I’ve never been one for reaching out to other people, partly because I don’t want to burden other people with my questions or my problems or just my venting, and partly because I didn’t want to appear weak to anyone. But by doing that it took me longer to learn some of these things than it needed to. Then again, I really took my own journey to get to this point, and I feel really comfortable now saying that certain things don’t matter to me. I’m not just a violinist.
It depends on who you are. That’s why what you’re doing, Emma, is so important. If you’re not that type of person to just call up someone or use social media to reach out, this at least gives people a way to read and hear stories on their own terms. I’ve slowly become more comfortable about being public about being a mother, and having that be more part of a conversation.
The way you become an artist is by learning this hard core work ethic, you have to be tough and be able to deal with a lot of rejection. You have to fend for yourself, and work your ass off.
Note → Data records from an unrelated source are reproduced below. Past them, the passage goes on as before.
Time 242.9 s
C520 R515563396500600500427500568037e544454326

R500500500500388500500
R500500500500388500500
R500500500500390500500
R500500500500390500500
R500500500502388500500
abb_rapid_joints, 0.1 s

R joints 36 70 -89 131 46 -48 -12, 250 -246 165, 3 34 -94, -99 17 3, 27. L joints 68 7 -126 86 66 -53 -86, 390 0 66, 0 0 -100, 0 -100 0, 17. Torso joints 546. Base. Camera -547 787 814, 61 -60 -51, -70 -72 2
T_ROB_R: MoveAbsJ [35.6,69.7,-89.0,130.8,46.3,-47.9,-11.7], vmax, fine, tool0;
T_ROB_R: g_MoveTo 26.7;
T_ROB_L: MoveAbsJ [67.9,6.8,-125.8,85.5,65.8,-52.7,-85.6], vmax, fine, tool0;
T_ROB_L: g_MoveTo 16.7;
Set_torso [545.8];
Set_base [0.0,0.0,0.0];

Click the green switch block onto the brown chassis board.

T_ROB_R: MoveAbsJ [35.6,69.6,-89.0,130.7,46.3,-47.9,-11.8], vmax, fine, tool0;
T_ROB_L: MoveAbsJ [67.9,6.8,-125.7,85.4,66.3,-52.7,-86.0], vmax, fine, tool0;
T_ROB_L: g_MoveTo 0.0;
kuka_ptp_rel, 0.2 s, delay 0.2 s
And you think: When I have a baby, I’ll be a hard ass then too. But it does knock you on your ass. I feel like that too. Being a mother is the hardest job of all, so if I ever start to doubt myself, I can just say, “Yeah, but I’m a mom. And I’m doing that, so nothing else compares.” That’s true, and I use that as a gauge now. If I feel happy about the way that I’m parenting, that means that things are mostly in balance. And if I don’t have the energy to be the parent that I want to be, that’s when I know something’s off and needs to be adjusted.